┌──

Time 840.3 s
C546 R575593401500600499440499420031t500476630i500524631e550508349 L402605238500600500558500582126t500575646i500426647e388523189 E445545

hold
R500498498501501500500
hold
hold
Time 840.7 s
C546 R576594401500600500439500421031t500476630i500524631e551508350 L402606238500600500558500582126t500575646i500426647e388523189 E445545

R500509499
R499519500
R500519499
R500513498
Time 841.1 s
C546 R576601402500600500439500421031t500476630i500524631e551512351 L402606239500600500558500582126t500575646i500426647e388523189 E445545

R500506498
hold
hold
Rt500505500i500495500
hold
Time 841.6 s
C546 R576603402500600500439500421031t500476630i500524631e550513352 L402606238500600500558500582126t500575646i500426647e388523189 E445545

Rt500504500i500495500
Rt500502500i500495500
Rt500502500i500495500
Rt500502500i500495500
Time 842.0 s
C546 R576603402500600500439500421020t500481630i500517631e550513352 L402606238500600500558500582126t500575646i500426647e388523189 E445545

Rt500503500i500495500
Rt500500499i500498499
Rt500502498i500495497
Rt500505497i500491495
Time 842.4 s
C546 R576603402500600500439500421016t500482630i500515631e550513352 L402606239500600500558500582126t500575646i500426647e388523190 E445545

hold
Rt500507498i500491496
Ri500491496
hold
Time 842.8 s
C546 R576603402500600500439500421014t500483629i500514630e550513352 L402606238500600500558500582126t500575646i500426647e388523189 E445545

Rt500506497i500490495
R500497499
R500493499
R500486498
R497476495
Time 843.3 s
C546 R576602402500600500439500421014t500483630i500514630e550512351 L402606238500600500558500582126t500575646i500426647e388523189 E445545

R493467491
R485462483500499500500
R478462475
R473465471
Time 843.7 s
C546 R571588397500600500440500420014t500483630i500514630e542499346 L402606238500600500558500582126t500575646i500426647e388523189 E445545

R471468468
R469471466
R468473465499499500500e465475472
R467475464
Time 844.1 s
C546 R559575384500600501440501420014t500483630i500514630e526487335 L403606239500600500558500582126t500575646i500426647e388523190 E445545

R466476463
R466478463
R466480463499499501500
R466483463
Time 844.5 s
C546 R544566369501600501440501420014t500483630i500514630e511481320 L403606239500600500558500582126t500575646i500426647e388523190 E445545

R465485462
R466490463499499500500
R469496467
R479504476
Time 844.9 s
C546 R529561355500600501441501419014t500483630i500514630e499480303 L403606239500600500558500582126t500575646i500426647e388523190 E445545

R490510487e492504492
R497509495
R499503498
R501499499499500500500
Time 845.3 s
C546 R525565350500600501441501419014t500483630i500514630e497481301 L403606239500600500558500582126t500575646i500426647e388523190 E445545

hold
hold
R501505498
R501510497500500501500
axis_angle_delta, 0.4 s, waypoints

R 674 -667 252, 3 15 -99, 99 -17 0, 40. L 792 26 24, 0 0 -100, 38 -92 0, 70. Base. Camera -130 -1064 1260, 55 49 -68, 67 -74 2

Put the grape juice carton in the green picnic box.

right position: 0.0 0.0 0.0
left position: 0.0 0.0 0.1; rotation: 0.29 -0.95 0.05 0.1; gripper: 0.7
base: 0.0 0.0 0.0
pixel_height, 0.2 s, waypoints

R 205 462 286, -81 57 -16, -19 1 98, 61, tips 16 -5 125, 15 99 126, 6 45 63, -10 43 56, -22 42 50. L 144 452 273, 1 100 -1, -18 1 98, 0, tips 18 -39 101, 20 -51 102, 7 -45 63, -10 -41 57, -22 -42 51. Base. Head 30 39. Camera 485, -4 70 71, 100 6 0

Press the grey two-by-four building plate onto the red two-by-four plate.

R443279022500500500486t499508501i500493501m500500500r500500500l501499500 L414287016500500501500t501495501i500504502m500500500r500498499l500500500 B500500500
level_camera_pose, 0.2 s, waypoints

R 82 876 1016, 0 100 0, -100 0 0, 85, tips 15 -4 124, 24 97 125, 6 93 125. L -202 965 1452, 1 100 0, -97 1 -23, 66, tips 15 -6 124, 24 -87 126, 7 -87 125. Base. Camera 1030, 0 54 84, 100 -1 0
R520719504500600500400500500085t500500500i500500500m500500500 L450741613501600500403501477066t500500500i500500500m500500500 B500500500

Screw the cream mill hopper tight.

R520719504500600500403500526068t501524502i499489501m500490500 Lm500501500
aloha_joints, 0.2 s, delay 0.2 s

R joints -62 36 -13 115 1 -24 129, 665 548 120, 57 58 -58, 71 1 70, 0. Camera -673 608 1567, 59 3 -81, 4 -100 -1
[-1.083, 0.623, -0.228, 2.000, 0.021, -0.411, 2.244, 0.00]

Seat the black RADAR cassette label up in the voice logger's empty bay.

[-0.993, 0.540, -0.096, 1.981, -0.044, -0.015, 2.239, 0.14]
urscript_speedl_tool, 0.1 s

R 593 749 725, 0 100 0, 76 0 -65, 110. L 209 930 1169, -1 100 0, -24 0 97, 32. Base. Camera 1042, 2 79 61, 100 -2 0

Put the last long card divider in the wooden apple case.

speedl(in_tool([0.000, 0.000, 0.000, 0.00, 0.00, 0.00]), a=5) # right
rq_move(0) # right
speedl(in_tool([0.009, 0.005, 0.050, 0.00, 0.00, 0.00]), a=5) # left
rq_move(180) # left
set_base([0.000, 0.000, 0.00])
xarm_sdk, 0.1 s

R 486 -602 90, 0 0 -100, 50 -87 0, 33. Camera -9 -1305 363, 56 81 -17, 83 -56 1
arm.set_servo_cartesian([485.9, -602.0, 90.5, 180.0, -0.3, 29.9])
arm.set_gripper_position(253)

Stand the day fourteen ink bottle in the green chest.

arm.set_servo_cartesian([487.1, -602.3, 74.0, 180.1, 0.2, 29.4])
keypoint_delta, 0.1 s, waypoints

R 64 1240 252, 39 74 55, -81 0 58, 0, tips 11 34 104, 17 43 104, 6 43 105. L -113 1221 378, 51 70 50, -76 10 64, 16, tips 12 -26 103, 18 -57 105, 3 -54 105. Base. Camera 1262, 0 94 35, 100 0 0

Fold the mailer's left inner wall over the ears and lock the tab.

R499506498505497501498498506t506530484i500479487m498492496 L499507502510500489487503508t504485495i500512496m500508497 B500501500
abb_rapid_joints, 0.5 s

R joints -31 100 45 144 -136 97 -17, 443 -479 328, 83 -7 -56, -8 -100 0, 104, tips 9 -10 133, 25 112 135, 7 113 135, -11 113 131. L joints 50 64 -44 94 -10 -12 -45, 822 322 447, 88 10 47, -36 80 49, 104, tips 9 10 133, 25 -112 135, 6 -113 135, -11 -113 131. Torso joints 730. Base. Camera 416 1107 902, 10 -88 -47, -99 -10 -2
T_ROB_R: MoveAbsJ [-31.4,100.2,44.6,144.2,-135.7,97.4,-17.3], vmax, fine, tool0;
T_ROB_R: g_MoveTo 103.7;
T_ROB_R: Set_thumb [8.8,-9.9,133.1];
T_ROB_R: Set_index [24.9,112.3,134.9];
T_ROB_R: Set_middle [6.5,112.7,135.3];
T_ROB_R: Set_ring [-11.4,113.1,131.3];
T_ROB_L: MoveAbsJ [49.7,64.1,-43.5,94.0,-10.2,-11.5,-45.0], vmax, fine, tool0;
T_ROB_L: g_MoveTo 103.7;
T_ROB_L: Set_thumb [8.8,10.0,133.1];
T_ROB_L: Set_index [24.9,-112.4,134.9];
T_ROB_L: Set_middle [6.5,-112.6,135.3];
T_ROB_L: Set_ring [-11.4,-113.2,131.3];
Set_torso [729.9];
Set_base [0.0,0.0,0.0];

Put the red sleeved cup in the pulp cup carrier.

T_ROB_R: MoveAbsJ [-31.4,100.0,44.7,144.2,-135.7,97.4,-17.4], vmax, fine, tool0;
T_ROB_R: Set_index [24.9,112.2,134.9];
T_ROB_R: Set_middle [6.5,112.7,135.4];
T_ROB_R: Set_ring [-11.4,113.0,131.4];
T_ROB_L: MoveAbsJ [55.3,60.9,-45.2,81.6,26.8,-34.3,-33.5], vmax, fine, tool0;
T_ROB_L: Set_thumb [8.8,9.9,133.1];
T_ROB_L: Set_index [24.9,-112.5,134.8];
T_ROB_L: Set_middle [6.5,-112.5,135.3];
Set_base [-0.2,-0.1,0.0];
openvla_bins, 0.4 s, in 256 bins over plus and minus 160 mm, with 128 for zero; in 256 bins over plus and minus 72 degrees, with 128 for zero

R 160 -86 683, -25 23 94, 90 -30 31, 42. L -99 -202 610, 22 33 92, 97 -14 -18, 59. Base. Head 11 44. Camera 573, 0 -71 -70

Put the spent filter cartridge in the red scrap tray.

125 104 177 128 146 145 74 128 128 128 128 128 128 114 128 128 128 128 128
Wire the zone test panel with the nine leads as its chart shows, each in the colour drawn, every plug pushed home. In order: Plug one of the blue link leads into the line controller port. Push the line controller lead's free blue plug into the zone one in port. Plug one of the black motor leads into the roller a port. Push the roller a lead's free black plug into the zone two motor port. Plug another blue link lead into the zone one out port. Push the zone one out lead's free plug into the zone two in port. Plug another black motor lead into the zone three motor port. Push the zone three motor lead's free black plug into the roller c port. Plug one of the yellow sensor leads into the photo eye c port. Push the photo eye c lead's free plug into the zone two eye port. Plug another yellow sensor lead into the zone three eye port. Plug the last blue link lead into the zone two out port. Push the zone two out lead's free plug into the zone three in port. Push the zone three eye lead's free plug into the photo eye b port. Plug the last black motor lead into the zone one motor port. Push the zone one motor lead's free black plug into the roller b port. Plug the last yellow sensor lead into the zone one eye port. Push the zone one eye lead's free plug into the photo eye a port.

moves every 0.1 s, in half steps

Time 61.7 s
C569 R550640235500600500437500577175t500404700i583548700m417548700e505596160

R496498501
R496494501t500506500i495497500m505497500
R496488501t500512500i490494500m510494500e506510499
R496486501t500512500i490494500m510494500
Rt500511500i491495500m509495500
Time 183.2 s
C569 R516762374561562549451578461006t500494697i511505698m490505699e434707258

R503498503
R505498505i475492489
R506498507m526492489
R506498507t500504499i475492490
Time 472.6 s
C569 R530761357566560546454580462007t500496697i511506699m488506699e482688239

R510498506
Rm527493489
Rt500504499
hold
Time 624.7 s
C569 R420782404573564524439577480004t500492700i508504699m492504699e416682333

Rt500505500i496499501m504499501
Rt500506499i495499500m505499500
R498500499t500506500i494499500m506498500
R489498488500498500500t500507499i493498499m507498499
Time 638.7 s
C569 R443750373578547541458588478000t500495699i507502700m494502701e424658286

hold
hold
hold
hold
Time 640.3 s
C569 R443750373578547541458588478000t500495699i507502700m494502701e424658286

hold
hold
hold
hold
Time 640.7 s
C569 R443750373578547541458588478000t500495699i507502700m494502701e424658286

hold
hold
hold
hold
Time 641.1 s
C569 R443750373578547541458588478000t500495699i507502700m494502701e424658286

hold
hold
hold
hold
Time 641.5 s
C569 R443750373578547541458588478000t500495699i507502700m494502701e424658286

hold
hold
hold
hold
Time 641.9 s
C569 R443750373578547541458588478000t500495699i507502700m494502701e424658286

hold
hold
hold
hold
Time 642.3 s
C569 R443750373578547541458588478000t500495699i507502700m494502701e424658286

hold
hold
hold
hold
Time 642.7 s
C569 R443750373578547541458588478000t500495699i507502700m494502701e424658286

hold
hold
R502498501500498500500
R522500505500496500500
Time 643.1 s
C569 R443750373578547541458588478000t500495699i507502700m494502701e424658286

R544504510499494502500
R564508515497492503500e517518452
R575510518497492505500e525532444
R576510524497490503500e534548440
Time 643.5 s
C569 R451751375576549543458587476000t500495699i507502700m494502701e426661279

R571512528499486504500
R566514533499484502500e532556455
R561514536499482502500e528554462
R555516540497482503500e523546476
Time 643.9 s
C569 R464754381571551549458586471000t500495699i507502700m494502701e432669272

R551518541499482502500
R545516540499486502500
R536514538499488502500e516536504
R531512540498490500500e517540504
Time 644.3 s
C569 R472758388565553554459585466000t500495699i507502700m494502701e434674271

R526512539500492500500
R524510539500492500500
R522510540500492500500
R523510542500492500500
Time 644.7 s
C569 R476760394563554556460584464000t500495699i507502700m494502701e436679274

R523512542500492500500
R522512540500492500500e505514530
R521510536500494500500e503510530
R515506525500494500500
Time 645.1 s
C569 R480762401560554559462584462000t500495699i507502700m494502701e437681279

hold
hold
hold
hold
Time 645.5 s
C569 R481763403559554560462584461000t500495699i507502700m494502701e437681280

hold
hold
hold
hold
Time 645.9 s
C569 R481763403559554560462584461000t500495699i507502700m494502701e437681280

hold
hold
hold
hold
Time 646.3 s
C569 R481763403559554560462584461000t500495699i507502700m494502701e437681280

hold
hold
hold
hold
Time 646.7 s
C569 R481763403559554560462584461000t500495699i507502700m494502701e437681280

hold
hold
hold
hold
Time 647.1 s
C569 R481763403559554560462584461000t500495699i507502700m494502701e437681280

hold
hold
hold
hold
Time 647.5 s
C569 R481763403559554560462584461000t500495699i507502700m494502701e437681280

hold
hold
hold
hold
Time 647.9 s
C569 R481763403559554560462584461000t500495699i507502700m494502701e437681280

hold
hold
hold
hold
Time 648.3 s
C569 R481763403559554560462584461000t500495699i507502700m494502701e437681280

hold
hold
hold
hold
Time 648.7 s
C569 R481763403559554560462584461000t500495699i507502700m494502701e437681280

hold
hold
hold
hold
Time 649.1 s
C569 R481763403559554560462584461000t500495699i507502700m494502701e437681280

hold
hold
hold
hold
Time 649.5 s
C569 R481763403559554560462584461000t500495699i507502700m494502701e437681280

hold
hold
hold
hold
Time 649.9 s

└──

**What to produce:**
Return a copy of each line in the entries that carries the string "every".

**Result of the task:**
Wire the zone test panel with the nine leads as its chart shows, each in the colour drawn, every plug pushed home. In order: Plug one of the blue link leads into the line controller port. Push the line controller lead's free blue plug into the zone one in port. Plug one of the black motor leads into the roller a port. Push the roller a lead's free black plug into the zone two motor port. Plug another blue link lead into the zone one out port. Push the zone one out lead's free plug into the zone two in port. Plug another black motor lead into the zone three motor port. Push the zone three motor lead's free black plug into the roller c port. Plug one of the yellow sensor leads into the photo eye c port. Push the photo eye c lead's free plug into the zone two eye port. Plug another yellow sensor lead into the zone three eye port. Plug the last blue link lead into the zone two out port. Push the zone two out lead's free plug into the zone three in port. Push the zone three eye lead's free plug into the photo eye b port. Plug the last black motor lead into the zone one motor port. Push the zone one motor lead's free black plug into the roller b port. Plug the last yellow sensor lead into the zone one eye port. Push the zone one eye lead's free plug into the photo eye a port.
moves every 0.1 s, in half steps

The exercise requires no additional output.